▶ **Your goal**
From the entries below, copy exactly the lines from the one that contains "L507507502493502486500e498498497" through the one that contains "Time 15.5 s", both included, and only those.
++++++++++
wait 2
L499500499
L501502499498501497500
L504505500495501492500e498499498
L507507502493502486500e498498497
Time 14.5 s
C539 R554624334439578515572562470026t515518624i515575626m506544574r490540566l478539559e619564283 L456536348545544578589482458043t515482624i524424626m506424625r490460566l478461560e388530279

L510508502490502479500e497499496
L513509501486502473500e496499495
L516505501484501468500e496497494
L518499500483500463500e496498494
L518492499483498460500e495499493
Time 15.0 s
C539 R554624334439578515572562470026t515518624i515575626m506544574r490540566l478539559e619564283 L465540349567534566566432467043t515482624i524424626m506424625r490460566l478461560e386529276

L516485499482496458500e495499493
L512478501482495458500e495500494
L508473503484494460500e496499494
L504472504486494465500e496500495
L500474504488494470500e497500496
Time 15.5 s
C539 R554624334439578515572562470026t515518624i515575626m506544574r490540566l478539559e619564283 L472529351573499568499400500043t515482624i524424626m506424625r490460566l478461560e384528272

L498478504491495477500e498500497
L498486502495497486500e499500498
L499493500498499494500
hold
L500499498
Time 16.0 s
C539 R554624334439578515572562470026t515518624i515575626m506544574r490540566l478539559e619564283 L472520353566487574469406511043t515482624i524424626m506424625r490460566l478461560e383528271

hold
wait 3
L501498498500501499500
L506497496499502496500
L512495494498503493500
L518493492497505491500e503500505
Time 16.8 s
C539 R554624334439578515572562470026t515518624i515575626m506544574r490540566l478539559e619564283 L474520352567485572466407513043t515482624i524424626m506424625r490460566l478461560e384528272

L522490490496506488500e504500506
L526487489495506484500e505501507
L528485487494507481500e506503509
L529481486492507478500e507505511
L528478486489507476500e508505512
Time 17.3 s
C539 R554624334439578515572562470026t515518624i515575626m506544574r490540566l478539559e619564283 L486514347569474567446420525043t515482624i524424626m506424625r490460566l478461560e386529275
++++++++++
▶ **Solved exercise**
L507507502493502486500e498498497
Time 14.5 s
C539 R554624334439578515572562470026t515518624i515575626m506544574r490540566l478539559e619564283 L456536348545544578589482458043t515482624i524424626m506424625r490460566l478461560e388530279

L510508502490502479500e497499496
L513509501486502473500e496499495
L516505501484501468500e496497494
L518499500483500463500e496498494
L518492499483498460500e495499493
Time 15.0 s
C539 R554624334439578515572562470026t515518624i515575626m506544574r490540566l478539559e619564283 L465540349567534566566432467043t515482624i524424626m506424625r490460566l478461560e386529276

L516485499482496458500e495499493
L512478501482495458500e495500494
L508473503484494460500e496499494
L504472504486494465500e496500495
L500474504488494470500e497500496
Time 15.5 s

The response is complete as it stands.